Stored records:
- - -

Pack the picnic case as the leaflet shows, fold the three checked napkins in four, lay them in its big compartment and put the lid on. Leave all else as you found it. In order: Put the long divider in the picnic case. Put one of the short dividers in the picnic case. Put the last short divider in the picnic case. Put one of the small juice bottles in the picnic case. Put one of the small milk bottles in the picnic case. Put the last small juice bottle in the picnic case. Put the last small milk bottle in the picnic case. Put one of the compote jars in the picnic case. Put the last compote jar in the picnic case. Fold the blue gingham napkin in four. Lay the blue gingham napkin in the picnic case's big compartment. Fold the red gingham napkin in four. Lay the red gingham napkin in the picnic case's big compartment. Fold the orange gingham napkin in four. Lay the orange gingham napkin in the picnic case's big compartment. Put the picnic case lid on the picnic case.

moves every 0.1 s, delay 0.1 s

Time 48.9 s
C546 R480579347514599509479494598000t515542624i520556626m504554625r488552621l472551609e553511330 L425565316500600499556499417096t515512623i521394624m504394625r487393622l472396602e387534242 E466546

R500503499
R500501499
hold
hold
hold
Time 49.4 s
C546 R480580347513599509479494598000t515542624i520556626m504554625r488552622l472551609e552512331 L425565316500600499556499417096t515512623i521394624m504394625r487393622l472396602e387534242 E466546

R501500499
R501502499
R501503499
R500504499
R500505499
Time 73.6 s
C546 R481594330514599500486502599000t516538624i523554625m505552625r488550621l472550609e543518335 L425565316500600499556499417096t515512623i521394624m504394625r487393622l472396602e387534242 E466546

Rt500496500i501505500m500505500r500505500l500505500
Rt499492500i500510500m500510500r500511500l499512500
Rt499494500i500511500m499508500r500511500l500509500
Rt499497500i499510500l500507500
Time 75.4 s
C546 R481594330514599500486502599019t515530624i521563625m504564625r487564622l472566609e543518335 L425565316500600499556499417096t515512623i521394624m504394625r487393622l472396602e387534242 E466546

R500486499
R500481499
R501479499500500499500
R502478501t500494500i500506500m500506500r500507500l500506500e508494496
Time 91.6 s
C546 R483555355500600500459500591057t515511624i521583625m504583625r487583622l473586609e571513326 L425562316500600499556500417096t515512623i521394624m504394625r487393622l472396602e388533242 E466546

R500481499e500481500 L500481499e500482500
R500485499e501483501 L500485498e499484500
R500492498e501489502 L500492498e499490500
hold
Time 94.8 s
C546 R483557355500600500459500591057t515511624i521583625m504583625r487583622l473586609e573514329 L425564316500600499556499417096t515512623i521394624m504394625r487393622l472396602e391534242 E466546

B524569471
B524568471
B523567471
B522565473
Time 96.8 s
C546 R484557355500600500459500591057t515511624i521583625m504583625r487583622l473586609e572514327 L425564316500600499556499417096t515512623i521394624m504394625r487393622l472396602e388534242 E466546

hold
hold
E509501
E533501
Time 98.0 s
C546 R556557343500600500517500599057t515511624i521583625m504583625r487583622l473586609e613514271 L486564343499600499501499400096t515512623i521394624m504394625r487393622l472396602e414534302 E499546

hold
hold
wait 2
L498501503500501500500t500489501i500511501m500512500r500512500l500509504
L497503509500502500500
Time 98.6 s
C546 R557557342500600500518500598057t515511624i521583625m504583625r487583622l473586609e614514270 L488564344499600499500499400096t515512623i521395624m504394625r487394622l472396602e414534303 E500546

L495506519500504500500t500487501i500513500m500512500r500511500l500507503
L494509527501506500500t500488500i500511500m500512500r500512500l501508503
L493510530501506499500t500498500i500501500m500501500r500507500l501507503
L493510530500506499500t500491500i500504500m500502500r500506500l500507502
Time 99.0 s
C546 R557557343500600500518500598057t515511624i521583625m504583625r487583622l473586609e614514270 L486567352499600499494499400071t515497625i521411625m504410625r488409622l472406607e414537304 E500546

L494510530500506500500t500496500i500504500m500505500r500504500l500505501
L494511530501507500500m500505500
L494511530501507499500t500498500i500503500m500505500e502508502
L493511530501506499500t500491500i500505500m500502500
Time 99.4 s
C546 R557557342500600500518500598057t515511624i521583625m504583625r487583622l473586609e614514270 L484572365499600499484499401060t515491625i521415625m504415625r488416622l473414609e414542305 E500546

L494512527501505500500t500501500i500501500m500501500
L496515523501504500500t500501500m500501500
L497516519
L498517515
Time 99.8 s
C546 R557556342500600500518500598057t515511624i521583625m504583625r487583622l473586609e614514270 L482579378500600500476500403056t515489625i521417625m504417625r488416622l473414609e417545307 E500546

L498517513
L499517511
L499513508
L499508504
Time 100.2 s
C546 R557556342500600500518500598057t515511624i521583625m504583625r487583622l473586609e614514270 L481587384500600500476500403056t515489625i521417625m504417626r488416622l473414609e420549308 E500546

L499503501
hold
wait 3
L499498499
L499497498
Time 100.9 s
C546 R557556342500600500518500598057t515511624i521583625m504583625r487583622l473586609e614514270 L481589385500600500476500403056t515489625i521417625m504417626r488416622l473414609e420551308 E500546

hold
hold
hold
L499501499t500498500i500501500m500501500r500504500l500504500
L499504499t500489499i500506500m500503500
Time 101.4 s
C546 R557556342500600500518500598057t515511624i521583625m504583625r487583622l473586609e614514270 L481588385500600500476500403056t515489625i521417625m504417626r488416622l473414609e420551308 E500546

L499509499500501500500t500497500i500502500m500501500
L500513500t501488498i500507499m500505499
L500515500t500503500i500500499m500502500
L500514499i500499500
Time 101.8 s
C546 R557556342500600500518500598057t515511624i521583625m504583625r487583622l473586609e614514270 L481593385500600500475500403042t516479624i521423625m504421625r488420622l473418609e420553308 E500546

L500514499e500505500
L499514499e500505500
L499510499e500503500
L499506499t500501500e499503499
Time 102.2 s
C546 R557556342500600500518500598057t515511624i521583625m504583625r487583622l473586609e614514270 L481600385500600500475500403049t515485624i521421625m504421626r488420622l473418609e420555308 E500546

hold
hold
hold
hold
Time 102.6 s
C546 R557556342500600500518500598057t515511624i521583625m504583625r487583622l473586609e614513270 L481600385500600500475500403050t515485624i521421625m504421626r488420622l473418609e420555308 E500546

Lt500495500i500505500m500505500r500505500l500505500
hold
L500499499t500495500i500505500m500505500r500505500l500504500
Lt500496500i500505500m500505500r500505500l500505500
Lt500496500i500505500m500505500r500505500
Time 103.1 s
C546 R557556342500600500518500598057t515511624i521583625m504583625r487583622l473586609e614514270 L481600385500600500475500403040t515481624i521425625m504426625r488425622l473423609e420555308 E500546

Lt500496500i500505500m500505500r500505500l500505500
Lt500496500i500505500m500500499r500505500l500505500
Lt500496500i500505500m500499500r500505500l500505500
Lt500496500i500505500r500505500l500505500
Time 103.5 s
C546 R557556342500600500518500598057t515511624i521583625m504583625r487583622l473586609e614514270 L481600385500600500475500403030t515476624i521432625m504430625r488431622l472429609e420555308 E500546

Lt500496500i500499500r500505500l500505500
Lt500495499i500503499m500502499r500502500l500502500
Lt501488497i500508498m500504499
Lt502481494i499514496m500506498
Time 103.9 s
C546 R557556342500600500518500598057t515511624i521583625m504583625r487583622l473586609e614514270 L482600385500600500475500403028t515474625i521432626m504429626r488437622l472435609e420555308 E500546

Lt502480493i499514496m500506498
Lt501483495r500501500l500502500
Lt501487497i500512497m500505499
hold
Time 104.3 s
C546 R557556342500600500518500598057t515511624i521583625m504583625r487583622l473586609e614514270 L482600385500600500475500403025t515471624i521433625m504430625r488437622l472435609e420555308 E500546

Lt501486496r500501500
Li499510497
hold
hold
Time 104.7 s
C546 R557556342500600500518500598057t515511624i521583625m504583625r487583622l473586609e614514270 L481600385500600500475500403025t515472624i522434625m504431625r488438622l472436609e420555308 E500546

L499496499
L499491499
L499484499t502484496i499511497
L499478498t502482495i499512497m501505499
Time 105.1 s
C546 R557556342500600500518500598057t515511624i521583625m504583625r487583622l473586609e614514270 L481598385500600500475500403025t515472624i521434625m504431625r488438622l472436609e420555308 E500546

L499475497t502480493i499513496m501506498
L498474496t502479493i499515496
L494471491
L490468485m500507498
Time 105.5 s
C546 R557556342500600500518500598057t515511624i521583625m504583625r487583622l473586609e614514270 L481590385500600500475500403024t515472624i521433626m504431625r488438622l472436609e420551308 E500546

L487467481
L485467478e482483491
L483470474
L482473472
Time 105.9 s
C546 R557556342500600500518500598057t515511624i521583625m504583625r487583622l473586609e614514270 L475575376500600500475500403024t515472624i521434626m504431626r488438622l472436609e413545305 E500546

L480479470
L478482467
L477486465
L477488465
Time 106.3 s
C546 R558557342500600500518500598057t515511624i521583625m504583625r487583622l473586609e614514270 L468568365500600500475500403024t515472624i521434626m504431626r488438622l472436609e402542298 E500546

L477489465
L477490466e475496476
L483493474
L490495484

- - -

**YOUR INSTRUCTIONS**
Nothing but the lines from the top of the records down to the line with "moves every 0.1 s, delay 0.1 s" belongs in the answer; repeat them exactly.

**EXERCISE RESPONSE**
Pack the picnic case as the leaflet shows, fold the three checked napkins in four, lay them in its big compartment and put the lid on. Leave all else as you found it. In order: Put the long divider in the picnic case. Put one of the short dividers in the picnic case. Put the last short divider in the picnic case. Put one of the small juice bottles in the picnic case. Put one of the small milk bottles in the picnic case. Put the last small juice bottle in the picnic case. Put the last small milk bottle in the picnic case. Put one of the compote jars in the picnic case. Put the last compote jar in the picnic case. Fold the blue gingham napkin in four. Lay the blue gingham napkin in the picnic case's big compartment. Fold the red gingham napkin in four. Lay the red gingham napkin in the picnic case's big compartment. Fold the orange gingham napkin in four. Lay the orange gingham napkin in the picnic case's big compartment. Put the picnic case lid on the picnic case.

moves every 0.1 s, delay 0.1 s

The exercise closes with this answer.